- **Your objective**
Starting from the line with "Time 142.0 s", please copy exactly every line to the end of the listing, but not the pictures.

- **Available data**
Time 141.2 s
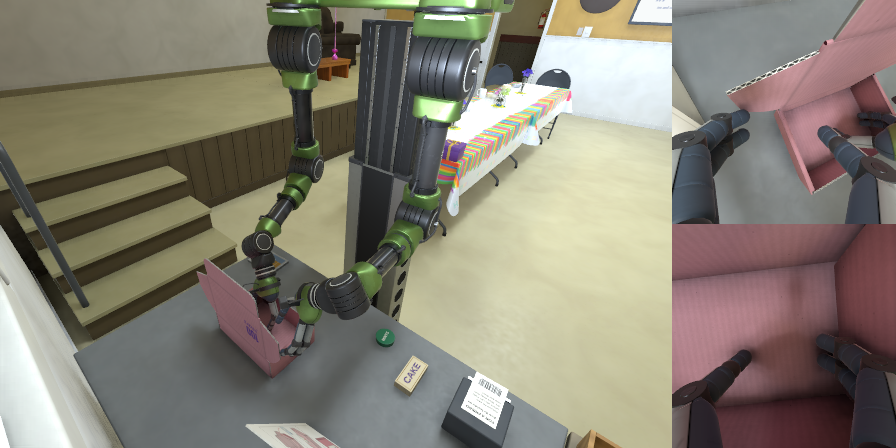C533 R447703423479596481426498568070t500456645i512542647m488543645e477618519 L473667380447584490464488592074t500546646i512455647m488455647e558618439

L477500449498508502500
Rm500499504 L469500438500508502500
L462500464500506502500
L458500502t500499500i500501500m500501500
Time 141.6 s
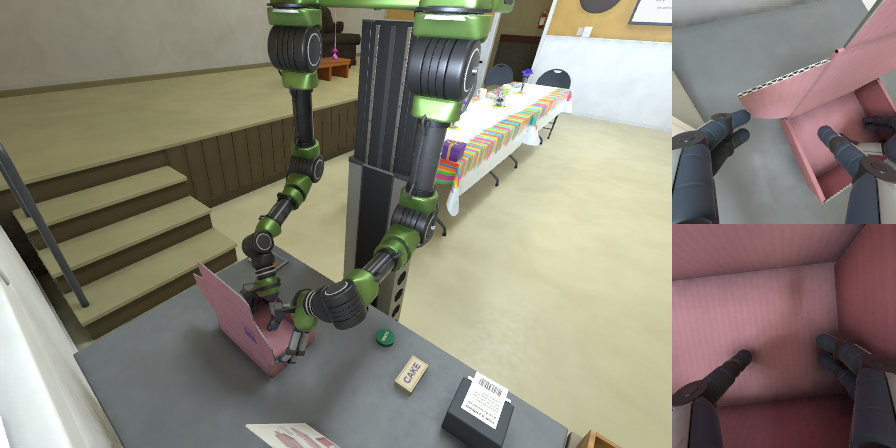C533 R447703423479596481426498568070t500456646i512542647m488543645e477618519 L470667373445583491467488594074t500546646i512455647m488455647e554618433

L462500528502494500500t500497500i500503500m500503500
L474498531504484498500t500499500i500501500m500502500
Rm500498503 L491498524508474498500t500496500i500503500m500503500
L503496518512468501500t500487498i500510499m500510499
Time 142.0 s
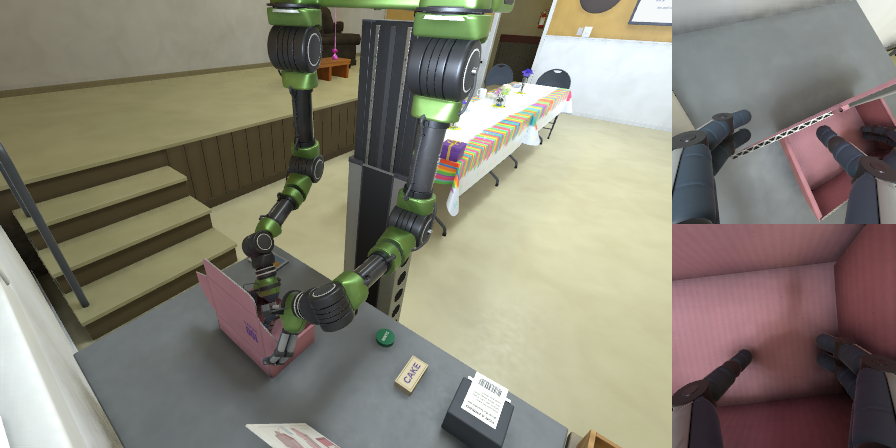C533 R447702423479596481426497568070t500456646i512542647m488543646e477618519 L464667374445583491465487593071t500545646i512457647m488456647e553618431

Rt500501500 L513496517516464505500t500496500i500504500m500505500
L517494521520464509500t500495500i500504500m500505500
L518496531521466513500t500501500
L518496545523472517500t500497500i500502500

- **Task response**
Time 142.0 s
C533 R447702423479596481426497568070t500456646i512542647m488543646e477618519 L464667374445583491465487593071t500545646i512457647m488456647e553618431

Rt500501500 L513496517516464505500t500496500i500504500m500505500
L517494521520464509500t500495500i500504500m500505500
L518496531521466513500t500501500
L518496545523472517500t500497500i500502500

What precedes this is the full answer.